落地窗外,大雨磅礴,冷风吹进屋内,乔予笙嫌冷,又勉强缩回被窝。
顺顺晚上睡在婴儿房,由佣人看护,这会儿早就被慕容钰捧在手心。
谈枭昨晚回来得晚,这会儿还在睡。
乔予笙单臂搂过去,搭在男人健硕的腰间取暖。
他身上,总有一股淡淡的体香,介乎于烟草味之间,令人迷恋。
乔予笙最喜欢这种味道。
亦或说是……越来越喜欢。
想到这儿,她忍不住自个儿笑起来。
这种感觉,和宋贤在一起的时候,是不一样的。
那个时候,她很想每天都和他在一起,因为宋贤会带给她很多快乐,分开后,她会想念,想着想着就会笑,然后继续自己平静的生活,并期待着与他的下一次见面。

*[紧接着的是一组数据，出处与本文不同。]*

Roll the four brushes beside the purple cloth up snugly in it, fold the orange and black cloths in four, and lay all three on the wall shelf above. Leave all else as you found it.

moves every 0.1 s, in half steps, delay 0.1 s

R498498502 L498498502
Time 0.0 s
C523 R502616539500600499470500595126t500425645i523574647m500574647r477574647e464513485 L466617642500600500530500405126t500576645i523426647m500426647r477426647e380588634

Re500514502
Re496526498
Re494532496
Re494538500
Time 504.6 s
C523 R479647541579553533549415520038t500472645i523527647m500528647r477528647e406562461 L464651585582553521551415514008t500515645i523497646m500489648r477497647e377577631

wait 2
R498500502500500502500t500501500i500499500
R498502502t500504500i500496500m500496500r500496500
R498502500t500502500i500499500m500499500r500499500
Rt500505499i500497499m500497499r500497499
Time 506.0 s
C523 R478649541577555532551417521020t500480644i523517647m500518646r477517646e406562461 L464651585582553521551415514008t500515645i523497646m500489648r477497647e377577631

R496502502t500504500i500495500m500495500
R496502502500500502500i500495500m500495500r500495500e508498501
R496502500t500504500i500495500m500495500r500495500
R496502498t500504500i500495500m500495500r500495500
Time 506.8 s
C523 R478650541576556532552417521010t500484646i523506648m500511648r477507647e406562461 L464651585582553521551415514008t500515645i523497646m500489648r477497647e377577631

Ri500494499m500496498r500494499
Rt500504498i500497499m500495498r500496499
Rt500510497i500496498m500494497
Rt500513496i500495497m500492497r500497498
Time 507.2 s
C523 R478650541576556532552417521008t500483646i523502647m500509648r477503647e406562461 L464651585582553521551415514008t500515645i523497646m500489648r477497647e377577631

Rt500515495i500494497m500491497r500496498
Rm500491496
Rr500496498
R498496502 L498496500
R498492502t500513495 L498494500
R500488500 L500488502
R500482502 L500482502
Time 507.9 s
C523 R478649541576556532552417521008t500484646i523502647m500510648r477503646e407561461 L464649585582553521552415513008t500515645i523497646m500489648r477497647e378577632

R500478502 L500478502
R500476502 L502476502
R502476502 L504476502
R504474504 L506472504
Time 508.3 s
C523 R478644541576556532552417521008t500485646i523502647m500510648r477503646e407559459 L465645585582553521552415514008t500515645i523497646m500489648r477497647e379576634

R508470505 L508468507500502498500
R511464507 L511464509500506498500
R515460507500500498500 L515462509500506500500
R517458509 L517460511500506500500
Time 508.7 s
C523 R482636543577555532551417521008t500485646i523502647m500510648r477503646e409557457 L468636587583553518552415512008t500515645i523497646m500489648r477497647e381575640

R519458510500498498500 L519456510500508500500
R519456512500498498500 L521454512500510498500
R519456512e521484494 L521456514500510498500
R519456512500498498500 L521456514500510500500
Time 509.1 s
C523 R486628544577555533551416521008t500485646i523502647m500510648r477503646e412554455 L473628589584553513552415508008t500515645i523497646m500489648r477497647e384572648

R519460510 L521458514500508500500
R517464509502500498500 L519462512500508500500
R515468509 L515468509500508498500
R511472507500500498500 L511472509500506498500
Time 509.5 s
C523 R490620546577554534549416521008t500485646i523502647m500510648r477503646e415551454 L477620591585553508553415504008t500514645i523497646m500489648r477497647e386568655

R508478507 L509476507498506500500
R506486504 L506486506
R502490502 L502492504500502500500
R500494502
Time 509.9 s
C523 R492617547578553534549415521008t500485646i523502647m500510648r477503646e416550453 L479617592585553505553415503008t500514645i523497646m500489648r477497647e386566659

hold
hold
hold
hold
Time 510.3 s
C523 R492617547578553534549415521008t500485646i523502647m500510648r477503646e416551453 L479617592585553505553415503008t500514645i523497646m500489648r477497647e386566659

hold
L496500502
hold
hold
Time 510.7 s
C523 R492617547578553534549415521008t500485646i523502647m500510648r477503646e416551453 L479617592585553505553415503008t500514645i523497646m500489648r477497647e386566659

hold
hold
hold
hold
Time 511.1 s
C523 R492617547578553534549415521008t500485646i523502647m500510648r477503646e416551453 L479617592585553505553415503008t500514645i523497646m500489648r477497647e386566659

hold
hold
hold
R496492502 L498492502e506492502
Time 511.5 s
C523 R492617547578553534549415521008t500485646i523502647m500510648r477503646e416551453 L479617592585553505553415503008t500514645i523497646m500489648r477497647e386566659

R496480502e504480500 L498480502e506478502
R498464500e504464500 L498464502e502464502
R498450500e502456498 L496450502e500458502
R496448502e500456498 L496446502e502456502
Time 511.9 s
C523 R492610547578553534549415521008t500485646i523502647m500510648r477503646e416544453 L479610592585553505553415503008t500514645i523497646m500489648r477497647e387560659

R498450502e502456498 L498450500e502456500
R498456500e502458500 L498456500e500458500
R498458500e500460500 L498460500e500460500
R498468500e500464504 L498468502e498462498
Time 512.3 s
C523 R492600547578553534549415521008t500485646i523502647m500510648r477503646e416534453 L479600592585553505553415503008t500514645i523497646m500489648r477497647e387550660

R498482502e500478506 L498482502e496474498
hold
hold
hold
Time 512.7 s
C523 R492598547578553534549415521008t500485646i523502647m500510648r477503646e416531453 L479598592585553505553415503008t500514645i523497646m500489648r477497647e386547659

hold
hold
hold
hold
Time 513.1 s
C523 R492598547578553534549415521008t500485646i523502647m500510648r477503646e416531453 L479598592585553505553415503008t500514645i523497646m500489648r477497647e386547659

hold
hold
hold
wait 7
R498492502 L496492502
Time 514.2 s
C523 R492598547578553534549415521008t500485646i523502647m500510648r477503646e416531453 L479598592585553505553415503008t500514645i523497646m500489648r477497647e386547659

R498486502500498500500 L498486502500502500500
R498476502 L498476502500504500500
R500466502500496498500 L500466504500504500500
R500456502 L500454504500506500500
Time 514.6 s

而与谈枭之间,她会有一种牵肠挂肚的舍不得,怕他受委屈,怕他不能好好照顾自己,有时候他工作忙,几天见不到人,她也会想念,想着想着就有种失落感,很想知道他现在在干什么,更盼望他能够早日回到她身边。
难道,这就是喜欢和爱的区别?
宋贤温柔体贴,无论人品和性格都好的没话说,备受女生青睐,像个暖男。
谈枭有什么好?
所有的人似乎都很怕他。
可就算他不好,却对她无微不至,超越一切。
不是有句话说的好么?
有些人,说不出他哪里好,但是谁都代替不了。
乔予笙莞尔,绝美的容颜呈现出花朵般初开的娇艳,她将侧脸贴向男人背部结实的肌肉,环于他胸前的玉手拥得更紧,“老公,我爱你。”